А по выходным, вспугнув сидящих на подоконнике утренних сизарей, будила пением жильцов и вечером, когда нормальные люди смотрят «Итоги», сотрясала межэтажные перекрытия своего дома темами из «Бориса Годунова».
И вдруг наступил роковой для ее предприятия момент. Банк, в который снесла она почти все состояние фирмы, прекратил выплату процентов, а в газетах замелькало дурацкое слово «дефолт». Роза Михайловна пыталась вернуть вклад, не понимая, почему даже тем банкам, которые не объявлены банкротами, запрещено отдавать вкладчикам деньги.
А тут в конце лета покатились счета на оплату того и сего. Чтобы рассчитаться с долгами, она вынуждена была продать все и пряталась от бывшей своей клиентуры. Ликвидировав фирму, оформила пенсию, потому что срок подошел еще два года назад. Уверенная, что без работы не останется, она объездила пол-Москвы, откликаясь на газетные объявления, и даже встала на учет в обществе безработных «Триза», но там ей предложили сборку электронных схем, для чего она уже была негодна ввиду возрастной подслеповатости. Два дня она работала уборщицей в крупном офисе, но лицо юной секретарши казалось таким недоброжелательным, площади уборки были такими огромными, что, когда после официальной вечеринки, посвященной дню рождения шефа, среди мусора оказались не только объедки, но и презервативы, Роза бежала.
Совершенно раздавленная неудачами, она кинулась было за утешением в церковь, намереваясь петь в хоре, но встречена была с осторожностью. У нее не было рекомендаций духовника, потому что, будучи в принципе верующей, она до сих пор не воцерковилась, откладывая и откладывая это приобщение. Ей предложили, окрестившись, сначала просто войти в общину.
Через некоторое время получила она благословение петь на клиросе, но и жену священника, и попову дочку, которые тоже были в хоре, эта немолодая уже особа чем-то раздражала.
Ее неканоническое пение бесило и певчих, которые по большей части были слуховики, нотной грамоты не знали и хотели скорее выжить непрошеную солистку, потому что страстный голос ее перекрывал их благочестивое блеянье. Несмотря на внушение, сделанное батюшкой, новая певчая забывалась и во время праздничных церковных песнопений не могла укротить в себе ни торжествующих трельных переливов, ни брутальных, не подобающих месту голосовых раскатов.
И когда вся церковь пела «Хвалите Господа с небес», Роза вступала с таким чувством и так недолжно громко, что в паникадиле взрывались электрические лампочки. Контральто ее, обогащенное гулом храмового эха, звучало настолько сочно и радостно, что и молящиеся заражались неуместным оптимизмом. Мужчины вспоминали, что они мужчины, а кротко согнувшиеся женщины, словно разделяя безудержный этот громогласный восторг, вскидывали головы и глядели ввысь, в барабан храма, где на своде лик Спасителя взирал на них не ярыми, как было привычно, круглыми очами, а источал вниз из широко открытых просветленных зениц горнюю нежность всепрощения.

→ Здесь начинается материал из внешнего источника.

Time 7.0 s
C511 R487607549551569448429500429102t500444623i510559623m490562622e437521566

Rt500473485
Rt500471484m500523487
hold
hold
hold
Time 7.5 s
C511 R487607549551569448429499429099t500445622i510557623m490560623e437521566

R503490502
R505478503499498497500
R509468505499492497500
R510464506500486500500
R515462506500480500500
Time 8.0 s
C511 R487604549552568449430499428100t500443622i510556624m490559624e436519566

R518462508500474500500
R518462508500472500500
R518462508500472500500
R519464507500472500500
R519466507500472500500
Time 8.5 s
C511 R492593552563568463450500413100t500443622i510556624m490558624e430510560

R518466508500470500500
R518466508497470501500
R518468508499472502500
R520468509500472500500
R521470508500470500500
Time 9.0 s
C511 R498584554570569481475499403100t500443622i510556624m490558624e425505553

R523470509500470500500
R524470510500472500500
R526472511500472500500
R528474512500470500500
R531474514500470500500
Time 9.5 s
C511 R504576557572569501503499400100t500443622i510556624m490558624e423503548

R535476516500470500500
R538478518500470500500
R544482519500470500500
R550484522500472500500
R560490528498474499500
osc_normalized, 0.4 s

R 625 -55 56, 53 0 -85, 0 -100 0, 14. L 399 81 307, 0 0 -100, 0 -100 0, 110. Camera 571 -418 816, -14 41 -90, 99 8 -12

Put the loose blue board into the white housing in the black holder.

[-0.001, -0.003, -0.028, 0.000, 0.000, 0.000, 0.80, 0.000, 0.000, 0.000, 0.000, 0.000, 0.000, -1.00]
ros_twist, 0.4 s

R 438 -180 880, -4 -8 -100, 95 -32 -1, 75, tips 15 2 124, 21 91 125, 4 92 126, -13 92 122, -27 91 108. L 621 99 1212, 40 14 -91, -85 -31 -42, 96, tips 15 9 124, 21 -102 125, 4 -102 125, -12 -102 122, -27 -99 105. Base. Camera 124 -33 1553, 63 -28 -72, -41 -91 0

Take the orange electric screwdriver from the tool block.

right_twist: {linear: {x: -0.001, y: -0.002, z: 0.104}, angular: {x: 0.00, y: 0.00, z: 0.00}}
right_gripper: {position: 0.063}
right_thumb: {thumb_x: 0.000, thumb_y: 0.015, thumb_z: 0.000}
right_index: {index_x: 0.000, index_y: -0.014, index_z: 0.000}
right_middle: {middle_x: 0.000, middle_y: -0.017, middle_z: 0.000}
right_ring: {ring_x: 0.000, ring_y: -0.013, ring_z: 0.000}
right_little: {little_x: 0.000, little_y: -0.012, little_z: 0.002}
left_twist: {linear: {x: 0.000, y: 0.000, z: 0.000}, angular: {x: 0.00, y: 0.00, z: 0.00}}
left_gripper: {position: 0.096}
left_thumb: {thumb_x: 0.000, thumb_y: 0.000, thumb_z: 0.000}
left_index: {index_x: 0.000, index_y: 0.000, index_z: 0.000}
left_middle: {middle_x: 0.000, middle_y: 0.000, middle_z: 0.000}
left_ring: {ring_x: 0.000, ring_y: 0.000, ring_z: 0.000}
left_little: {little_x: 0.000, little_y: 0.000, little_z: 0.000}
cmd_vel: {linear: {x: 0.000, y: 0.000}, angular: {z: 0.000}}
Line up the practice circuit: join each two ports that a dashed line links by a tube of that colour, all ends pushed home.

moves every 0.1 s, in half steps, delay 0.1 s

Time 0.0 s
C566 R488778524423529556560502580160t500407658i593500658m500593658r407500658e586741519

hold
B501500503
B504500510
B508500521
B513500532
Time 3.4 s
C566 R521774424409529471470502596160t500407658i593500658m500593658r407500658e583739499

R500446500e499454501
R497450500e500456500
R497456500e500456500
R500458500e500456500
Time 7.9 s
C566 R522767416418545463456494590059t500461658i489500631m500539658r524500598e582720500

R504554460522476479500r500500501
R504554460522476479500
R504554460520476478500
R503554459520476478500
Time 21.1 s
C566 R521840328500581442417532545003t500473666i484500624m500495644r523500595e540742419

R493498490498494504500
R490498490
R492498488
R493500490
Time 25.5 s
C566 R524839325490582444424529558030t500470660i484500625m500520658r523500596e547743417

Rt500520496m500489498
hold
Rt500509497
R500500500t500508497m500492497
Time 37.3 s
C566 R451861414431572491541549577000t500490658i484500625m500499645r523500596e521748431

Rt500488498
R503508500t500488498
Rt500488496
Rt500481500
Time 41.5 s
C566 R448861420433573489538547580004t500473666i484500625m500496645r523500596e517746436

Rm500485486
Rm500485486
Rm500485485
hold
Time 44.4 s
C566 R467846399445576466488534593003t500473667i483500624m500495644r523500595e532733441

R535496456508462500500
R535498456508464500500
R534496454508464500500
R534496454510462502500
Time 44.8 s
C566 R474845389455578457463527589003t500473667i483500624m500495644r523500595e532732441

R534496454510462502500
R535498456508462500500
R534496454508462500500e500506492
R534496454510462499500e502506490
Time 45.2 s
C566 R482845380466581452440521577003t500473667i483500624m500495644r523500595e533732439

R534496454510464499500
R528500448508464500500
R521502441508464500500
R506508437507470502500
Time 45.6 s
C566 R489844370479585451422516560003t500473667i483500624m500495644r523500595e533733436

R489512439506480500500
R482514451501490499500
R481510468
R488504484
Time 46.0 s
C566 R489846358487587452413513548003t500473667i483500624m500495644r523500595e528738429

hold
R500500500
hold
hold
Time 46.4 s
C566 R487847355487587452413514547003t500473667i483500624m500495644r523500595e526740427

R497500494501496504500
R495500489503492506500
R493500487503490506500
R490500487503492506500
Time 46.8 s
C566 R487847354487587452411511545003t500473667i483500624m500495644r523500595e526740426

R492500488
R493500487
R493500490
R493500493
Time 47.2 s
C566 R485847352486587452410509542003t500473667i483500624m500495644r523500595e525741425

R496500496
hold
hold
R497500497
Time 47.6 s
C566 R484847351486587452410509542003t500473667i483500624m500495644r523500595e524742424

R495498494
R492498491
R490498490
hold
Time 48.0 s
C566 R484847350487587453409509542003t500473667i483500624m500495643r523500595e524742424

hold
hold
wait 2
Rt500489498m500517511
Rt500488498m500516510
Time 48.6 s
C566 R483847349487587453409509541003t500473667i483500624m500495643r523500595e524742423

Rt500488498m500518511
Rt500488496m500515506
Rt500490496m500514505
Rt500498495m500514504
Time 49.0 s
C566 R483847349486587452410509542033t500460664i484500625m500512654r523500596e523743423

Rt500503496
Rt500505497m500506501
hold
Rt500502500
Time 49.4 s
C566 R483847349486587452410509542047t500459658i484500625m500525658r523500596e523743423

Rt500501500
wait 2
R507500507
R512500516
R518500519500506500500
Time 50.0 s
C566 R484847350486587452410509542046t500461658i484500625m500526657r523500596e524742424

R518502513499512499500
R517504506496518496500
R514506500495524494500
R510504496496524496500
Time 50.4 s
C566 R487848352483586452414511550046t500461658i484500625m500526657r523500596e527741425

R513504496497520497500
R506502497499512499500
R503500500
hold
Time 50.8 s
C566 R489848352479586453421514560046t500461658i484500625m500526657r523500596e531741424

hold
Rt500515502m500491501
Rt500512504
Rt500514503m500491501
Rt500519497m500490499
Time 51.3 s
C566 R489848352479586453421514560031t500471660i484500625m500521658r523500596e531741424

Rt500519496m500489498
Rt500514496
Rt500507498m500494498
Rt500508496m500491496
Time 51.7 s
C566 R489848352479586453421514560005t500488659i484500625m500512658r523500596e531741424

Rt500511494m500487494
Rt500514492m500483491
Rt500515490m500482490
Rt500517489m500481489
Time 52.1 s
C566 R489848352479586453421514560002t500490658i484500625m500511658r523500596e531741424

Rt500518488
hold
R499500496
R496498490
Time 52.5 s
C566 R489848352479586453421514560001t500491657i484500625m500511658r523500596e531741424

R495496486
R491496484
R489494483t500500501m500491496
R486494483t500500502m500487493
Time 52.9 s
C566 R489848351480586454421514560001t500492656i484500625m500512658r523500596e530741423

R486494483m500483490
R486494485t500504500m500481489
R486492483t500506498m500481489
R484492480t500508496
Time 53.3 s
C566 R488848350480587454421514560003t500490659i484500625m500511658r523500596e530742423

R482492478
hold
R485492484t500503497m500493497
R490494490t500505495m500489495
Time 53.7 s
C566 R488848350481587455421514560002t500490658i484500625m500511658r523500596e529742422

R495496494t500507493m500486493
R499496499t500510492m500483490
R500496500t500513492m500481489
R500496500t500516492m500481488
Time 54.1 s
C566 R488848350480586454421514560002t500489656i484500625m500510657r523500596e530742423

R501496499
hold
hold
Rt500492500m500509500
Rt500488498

Но две старухи-прихожанки, в прошлом ортодоксально партийные, а когда упразднили КПСС, с тем же пылом обратившиеся в христианскую веру, возмущались, ибо такое непотребство нарушало благолепие обряда и отвлекало от службы. Поэтому Роза скоро была отлучена от церковного хора, и спевки и трапезы в доме причта проходили уже без нее.
А потом грянуло вот что.
Когда по телевизору шли иностранные фильмы, она с трудом врубалась, кто же от эпизода к эпизоду появляется на экране. Вот герой объяснился с девушкой и получил положительный ответ, и в сцене любви они долго задыхаются от счастья. А через минуту он же тащит свою возлюбленную в автомобиль, и вне всякой логики та кричит ему «Нет!», и он ее душит, хотя только что вроде была полная гармония. Роза даже решила: или у нее самой что-то с головой, или производители «мыльных опер» издеваются над русским потребителем. Дело в том, что все киношные мужчины стали для нее на одно лицо. Вернее, если на экране появлялось лицо, то ей виделось полтора лица. Она это заметила, когда выступал известный депутат, правда, в первые секунды злорадствовала, уверенная, что операторы нарочно двоят картинку, намекая на двуличье политика.
Образы расплывались в ее глазах, причем она не понимала, какое изображение настоящее, а какое мнимое. Знакомые стали неузнаваемы. Кое-кого она вычисляла по характерным трепыханиям одежды, которое всегда сопровождает движение человека, или распознавала по голосу. Если же объект не двигался, она вообще его не замечала.
Жизнь ее изменилась. У Розы, такой дерзкой в прошлом, появилась опасливость. Когда она подходила к метро, то боялась войти, после того как однажды врезалась лбом в алюминиевую стойку стеклянных дверей на «Академической», потому что проход был совсем не там, где ей виделось. Перед глазами ее плавали полупрозрачные гусеницы и запятые, особенно навязчивые при солнечном свете. Ей трудно было на лестнице: спускаясь, она шарила ногой, чтобы отыскать край ступени.
Левитина пришла к районному глазнику, модной молодой женщине, сразу взявшей с ней иронический тон:
— На что жалуетесь?
Роза Михайловна рассказала об ухудшении зрения: темные клочья мешают смотреть и она уже не может прочесть цифры на ценниках в магазине.
— И хорошо, — сказала врач. — И не надо: так у вас только глаза не в порядке, а увидите цены — испортите себе нервную систему.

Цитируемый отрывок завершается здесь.